Topiramate in clinical practice: first year’s postlicensing experience in a specialist epilepsy clinic

  1. Mark W Kellett,
  2. David F Smith,
  3. Paul A Stockton,
  4. David W Chadwick
  1. The Walton Centre for Neurology and Neurosurgery, Lower Lane, Liverpool L9 7LJ, UK
  1. Dr Mark W Kellett, The Walton Centre for Neurology and Neurosurgery, Lower Lane, Liverpool L9 7LJ, UK. Telephone 0044 151 529 4099; fax 0044 151 525 5512; email mark.kellett{at}fogo.demon.co.uk
  • Received 22 September 1998
  • Accepted 22 December 1998

Abstract

OBJECTIVE Topiramate became available for use in October 1995. Meta-analysis of its randomised controlled data suggested that it may be the most potent of the new antiepileptic drugs. The aim of this study was to assess the first year’s postlicensing experience in a specialist regional epilepsy clinic.

METHODS The case notes of 174 of 178 patients who were prescribed topiramate in the 12 months between November 1995 and October 1996 were retrospectively reviewed. Data were collected on seizure type, classification of epilepsy, presence or absence of learning difficulties, depression, or behavioural problems, co-medication, dosage escalation, efficacy, adverse events, whether or not the patient was still on topiramate and, if not, the reason for withdrawal. Kaplan-Meier survival analysis was used to estimate the overall retention rate and log rank tests were used to determine factors associated with stopping topiramate.

RESULTS Overall 90 of 174 patients had ceased taking topiramate at the end of the study. The median “survival time” was 427 days (95% CI 362.9–491.1). The cumulative probability for remaining on topiramate at 1 year was 0.549 (95% CI 0.475–0.623). The retention rate in patients in whom topiramate was substituted for another drug was significantly higher than in those in whom it was added to current therapy. Adverse events (CNS related) were the most common reason for stopping topiramate. Eight patients with partial and one patient with juvenile myoclonic epilepsy became seizure free.

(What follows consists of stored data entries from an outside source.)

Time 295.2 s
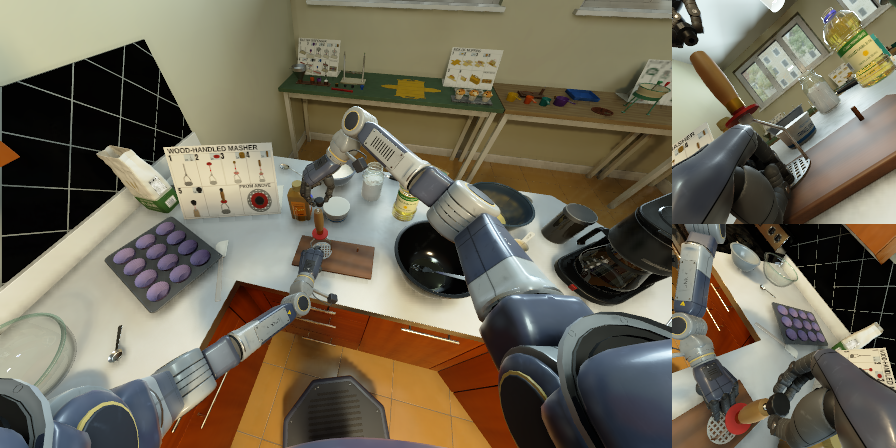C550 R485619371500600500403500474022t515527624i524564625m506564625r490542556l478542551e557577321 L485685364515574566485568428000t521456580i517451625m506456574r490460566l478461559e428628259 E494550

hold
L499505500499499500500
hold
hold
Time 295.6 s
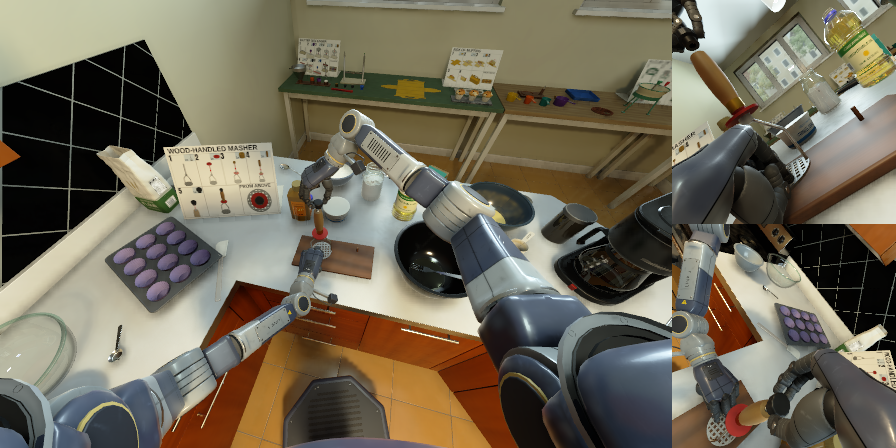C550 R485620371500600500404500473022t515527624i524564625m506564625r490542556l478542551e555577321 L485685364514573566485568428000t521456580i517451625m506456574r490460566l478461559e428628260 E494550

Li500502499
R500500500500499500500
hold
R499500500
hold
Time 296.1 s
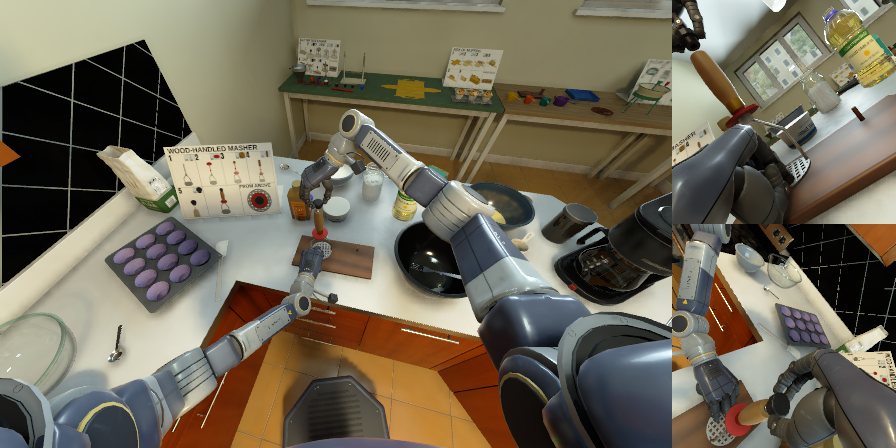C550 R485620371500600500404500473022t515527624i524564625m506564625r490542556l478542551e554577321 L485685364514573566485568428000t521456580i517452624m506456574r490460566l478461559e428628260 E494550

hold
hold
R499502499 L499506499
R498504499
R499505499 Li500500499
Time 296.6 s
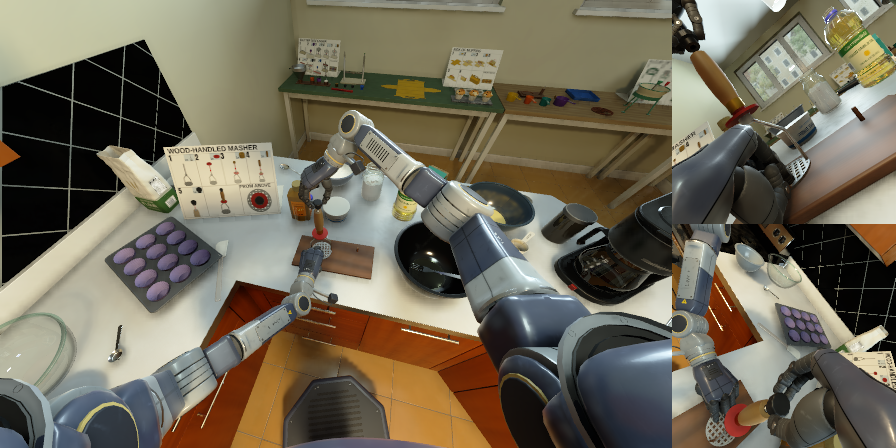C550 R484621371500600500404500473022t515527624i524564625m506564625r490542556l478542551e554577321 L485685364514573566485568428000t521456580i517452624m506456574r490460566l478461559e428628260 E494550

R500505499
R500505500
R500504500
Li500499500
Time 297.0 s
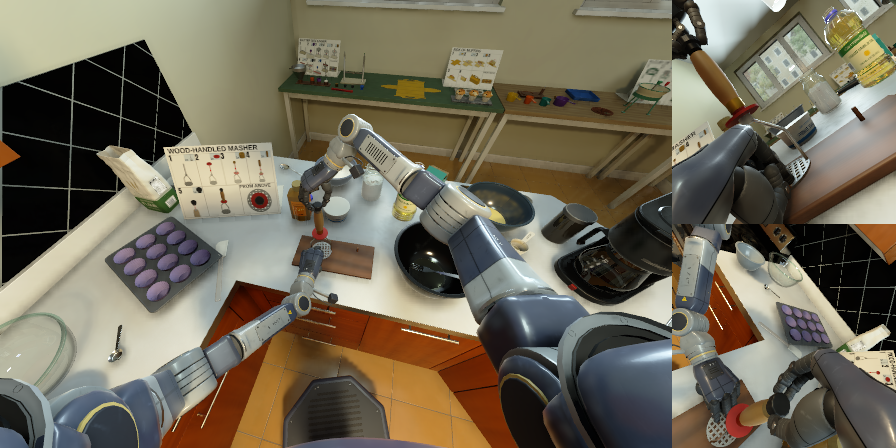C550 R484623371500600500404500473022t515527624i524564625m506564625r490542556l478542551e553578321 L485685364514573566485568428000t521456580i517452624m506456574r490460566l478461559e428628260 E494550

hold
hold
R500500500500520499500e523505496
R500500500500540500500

CONCLUSIONS There is a significant (20–25%) chance of being intolerant to topiramate at relatively low doses. Substituting topiramate for another antiepileptic drug may reduce the chances of drug withdrawal. If topiramate is tolerated there is a good chance of worthwhile improvement in seizure control. These data, although not derived from randomised controlled trials, represent pragmatic use of novel antiepileptic drugs in “real life” and may be helpful to non-specialists when prescribing topiramate.